The second important way in which exile is central to 1 Peter is with the prominent theme of persecution. Understanding exile is especially relevant for the scattered and persecuted churches to which Peter writes. It is a reminder that this earth in its present state is not their true home. The suffering they endure is temporary, but the joy to be experienced in their true heavenly home is eternal.
The third launchpad for meditation explores one sense in which Christians are exiles in this world. It is a cultural exile. The values and practices of the world conflict with how Christians are to live as citizens of heaven. Christians are no longer at home while practicing evil. But since we no longer belong to the worldly aspects of earthly cultures, former friends may frown upon our new way of living. As 1 Peter 4:3-4 indicates, this is part of what prompted persecution: “You have had enough in the past of the evil things that godless people enjoy—their immorality and lust, their feasting and drunkenness and wild parties, and their terrible worship of idols. Of course, your former friends are surprised when you no longer plunge into the flood of wild and destructive things they do. So they slander you.”
But rather than fighting back or giving up, Peter views cultural exile as an opportunity to witness. Right after 1 Peter 2:11, in verse 12, Peter writes “Live such good lives among the pagans that, though they accuse you of doing wrong, they may see your good deeds and glorify God on the day he visits us.” This verse echoes Matthew 5:16 where Jesus says, “In the same way, let your light shine before others, that they may see your good deeds and glorify your Father in heaven.”
As a cultural exile, live out the virtues of your heavenly kingdom. Allow the beauty of your transformed life to be a light in the darkness, so that others would see the light and turn to God for salvation.

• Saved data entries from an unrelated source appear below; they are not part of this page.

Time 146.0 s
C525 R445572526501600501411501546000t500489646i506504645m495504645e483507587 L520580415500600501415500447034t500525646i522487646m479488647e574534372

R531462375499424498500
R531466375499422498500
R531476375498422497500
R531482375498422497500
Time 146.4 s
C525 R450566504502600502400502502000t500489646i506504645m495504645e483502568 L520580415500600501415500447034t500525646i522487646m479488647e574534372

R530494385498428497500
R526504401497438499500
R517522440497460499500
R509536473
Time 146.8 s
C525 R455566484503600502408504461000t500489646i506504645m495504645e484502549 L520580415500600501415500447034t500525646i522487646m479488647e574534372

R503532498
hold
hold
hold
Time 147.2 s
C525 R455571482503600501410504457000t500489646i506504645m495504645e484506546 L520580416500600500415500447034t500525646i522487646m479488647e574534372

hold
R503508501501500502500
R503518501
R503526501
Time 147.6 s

The fourth launchpad for meditation explores another sense in which Christians are exiles in this world. We are exiles in our own bodies. In them we lack a sense of being at home. The passions of the flesh wage war against the soul, the whole of who we are as living, physical humans. Rather than being at home, our bodies are the battlegrounds on which a war is being waged. And it is a constant warfare. Just as a war has many military campaigns, the fight against evil desires that we have apart from the Spirit, is a daily battle.

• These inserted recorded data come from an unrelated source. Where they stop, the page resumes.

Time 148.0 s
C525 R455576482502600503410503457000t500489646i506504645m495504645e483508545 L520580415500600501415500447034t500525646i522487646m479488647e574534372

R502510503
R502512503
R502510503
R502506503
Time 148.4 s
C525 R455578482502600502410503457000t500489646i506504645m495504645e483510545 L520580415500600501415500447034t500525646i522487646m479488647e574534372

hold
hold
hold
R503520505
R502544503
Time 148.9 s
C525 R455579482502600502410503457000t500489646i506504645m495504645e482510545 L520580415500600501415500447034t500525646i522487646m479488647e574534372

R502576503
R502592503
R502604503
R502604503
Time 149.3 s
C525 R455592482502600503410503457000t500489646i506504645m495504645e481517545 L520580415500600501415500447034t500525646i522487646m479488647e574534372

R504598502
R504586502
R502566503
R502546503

But in this struggle, you are not alone. We all struggle with sinful desires, including the apostle Paul. Writing about his struggles with sin in Romans 7, he writes, “I don’t really understand myself, for I want to do what is right, but I don’t do it. Instead, I do what I hate… I have discovered this principle of life—that when I want to do what is right, I inevitably do what is wrong. I love God’s law with all my heart. But there is another power within me that is at war with my mind. This power makes me a slave to the sin that is still within me. Oh, what a miserable person I am! Who will free me from this life that is dominated by sin and death? Thank God! The answer is in Jesus Christ our Lord.”
As Warren Wiersbe writes, “our real battle is not with people around us, but with the passions within us”. As evil desires wage war against you, wage war against them. Put them to death. And in the midst of the battles, lean into your identity as an exile. Live by the principles of your new heavenly kingdom, and find solace in the fact that this war is temporary. We will one day be at home in our resurrected bodies, free from evil desires and freed up to fully love God and others.